Why has Christianity, a religion premised upon neighborly love, failed in its attempts to heal social divisions? In this ambitious and wide-ranging work, Willie James Jennings delves deep into the late medieval soil in which the modern Christian imagination grew, to reveal how Christianity's highly refined process of socialization has inadvertently created and maintained segregated societies. A probing study of the cultural fragmentation-social, spatial, and racial-that took root in the Western mind, this book shows how Christianity has consistently forged Christian nations rather than encouraging genuine communion between disparate groups and individuals. Weaving together the stories of Zurara, the royal chronicler of Prince Henry, the Jesuit theologian Jose de Acosta, the famed Anglican Bishop John William Colenso, and the former slave writer Olaudah Equiano, Jennings narrates a tale of loss, forgetfulness, and missed opportunities for the transformation of Christian communities.
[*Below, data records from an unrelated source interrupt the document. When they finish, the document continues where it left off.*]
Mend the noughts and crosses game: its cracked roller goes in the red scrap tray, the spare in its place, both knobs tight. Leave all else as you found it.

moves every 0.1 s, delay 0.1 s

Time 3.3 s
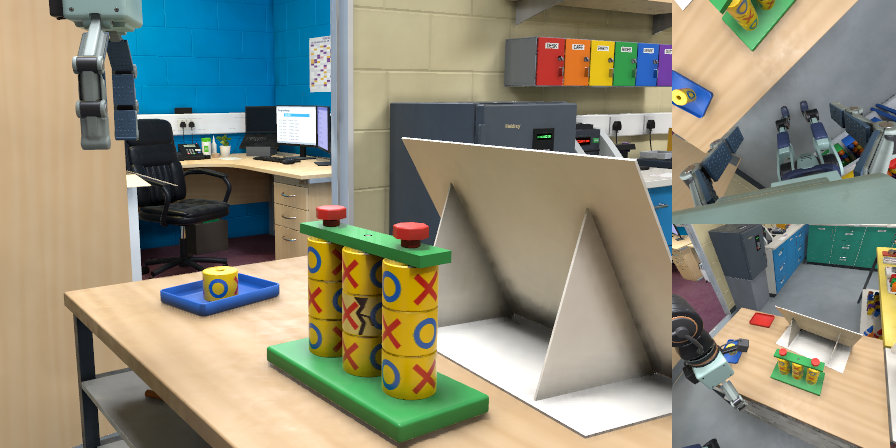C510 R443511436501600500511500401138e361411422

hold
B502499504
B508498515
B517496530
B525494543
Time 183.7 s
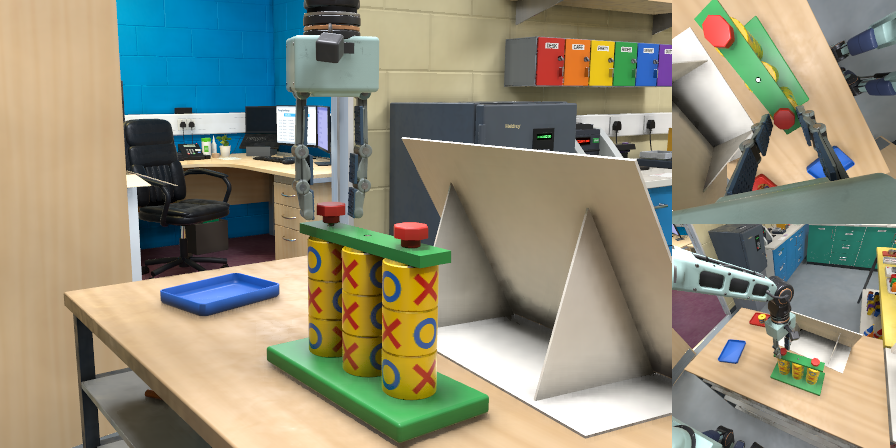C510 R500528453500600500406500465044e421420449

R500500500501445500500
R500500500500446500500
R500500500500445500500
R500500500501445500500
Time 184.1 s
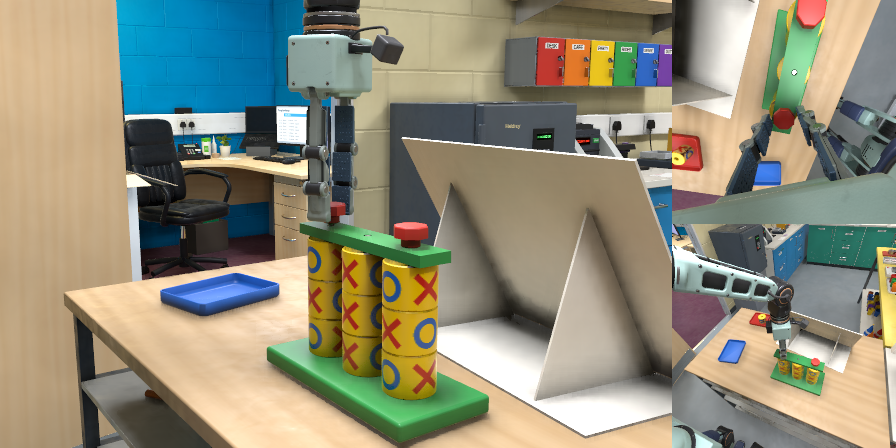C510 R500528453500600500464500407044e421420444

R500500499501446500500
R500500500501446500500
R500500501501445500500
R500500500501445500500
Touching on issues of slavery, geography, Native American history, Jewish-Christian relations, literacy, and translation, he brilliantly exposes how the loss of land and the supersessionist ideas behind the Christian missionary movement are both deeply implicated in the invention of race. Using his bold, creative, and courageous critique to imagine a truly cosmopolitan citizenship that transcends geopolitical, nationalist, ethnic, and racial boundaries, Jennings charts, with great vision, new ways of imagining ourselves, our communities, and the landscapes we inhabit.